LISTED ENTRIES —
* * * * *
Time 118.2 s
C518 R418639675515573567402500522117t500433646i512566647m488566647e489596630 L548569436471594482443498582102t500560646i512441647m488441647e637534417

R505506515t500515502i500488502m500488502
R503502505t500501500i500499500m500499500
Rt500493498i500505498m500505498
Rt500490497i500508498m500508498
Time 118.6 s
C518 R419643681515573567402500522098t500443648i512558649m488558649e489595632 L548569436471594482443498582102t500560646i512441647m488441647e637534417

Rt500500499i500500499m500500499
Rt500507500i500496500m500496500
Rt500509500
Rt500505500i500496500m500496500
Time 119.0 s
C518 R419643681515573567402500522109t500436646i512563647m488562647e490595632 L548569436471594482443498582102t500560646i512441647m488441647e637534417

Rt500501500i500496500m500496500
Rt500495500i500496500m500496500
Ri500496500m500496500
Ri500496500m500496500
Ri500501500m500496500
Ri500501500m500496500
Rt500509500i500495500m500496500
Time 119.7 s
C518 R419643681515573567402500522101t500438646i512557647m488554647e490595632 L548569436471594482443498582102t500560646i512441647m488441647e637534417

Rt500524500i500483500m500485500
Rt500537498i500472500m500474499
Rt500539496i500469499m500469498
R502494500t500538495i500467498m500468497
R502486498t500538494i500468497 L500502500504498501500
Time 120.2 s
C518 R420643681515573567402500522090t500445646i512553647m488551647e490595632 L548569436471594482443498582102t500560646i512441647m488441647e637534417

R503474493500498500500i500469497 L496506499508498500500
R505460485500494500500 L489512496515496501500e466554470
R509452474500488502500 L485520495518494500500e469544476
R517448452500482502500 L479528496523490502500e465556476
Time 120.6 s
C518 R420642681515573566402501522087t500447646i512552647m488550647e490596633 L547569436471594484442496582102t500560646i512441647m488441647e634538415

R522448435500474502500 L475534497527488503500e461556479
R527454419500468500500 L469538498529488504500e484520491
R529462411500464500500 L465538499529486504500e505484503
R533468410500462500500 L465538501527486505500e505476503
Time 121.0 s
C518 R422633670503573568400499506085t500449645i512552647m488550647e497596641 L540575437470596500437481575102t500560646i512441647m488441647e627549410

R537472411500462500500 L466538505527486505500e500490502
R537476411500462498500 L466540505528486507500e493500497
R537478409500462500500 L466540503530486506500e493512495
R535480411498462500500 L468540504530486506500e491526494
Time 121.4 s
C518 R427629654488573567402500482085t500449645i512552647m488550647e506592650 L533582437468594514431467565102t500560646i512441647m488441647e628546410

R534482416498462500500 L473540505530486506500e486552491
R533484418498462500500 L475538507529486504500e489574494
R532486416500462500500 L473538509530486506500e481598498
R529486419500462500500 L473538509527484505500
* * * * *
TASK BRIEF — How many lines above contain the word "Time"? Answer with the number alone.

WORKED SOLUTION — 8